People-first healthcare, even in the aftertimes
We should be proud that Oregon's healthcare systems were the first in the country to create a collaborative IT system to combat the Covid-19 virus. But we should demand more.
Brian is a native Oregonian and urologist at the Oregon Health & Science University. He is heavily involved in health policy and currently serves as president of the Oregon Urological Society.
As of March 7th, 2021, the Johns Hopkins Coronavirus Resource Center reports that 524,668 Americans have lost their lives to Covid-19. Without question, this is one of the greatest tragedies to befall our country and the world within our lifetimes. To make sense of this suffering, we must capitalize upon the unique opportunities only a calamity of this magnitude can afford. However, to have any hope of meaningful success we must be willing to shed the shackles of bitter partisanship and self-interest.
Unprecedented collaboration between Oregon’s major healthcare systems in response to Covid-19 demonstrates that community-minded, pragmatic action is possible. Collaboration of this sort seemed out of the question pre-pandemic; post-pandemic we need to make sure coordinated care among competing health systems continues.
Collaboration is far from the norm in our health care system. Despite comprising nearly one-fifth of the economy, the US healthcare system is not really a system at all. Rather, it is composed of various independent private and governmental entities whose competing interests result in the most expensive healthcare in the world while producing only average clinical outcomes.
I’ve seen numerous examples of this during my career. Patients with life-threating conditions being transferred hundreds of extra miles to ensure their higher level of care is not delivered by a competing healthcare system closer to home. Patients who cannot afford healthcare presenting a year or two later with far more advanced and costly disease. This need not occur, and the pandemic has shown it is possible for competing health systems to work together in a people-first, rather than profit-first fashion.
On February 28th, 2020, the first confirmed case of Covid-19 in the Portland-metro area was reported by the Oregon Health Authority (OHA). In response, Oregon Health & Science University (OHSU) partnered with OHA to develop a state-wide hospital-capacity contingency plan. This required real-time information throughout the state regarding the availability of acute and critical care hospital beds and valuable resources such as ventilators and extracorporeal life support machines.

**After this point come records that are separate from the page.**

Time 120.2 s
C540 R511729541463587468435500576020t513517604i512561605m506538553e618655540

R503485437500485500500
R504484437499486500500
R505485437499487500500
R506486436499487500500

Thankfully, OHSU had recently partnered with GE Healthcare to develop an information technology (IT) system known as Mission Control to help guide the flow of patients across its four hospitals. OHSU didn’t keep this essential system to itself; instead, they selflessly integrated it into a statewide response. Mission Control served as the blueprint for creation of the Oregon Capacity System, which tracks in real-time the availability of nearly 7,400 hospital beds and 800 ventilators across Oregon. Data from this system have been used during the pandemic to help inform public health mandates and regulate the flow of patients throughout the state to ensure no health system becomes overwhelmed with Covid-19 patients.
According to Jeff Terry, MBA, FACHE, global CEO of GE Clinical Command Centers, "The idea that health systems will be so transparent with their peers is revolutionary. On a day-to-day basis, big health systems are sort of 'frenemies;' they all collaborate a bit, but they also all compete a bit. The fact that everyone came together in Oregon and did this was a big deal.”
Indeed, we should be proud that Oregon's healthcare systems were the first in the country to create a collaborative IT system to combat the Covid-19 virus. But we should demand more. The same tools could be used to coordinate care for Oregonians afflicted with other life-threatening conditions. Why should a patient suffering a stroke be transported hundreds of miles to an affiliated hospital, when a neuro-interventional radiology unit is available across town?
Tragically, well-intentioned providers frequently have no way of quickly knowing what resources are immediately available outside of their health system. The full potential of people-first healthcare will only be realized if Oregon’s health systems remain committed to collaboration post-pandemic and choose to expand the types of medical resource-data they are willing to share with their “frenemies.”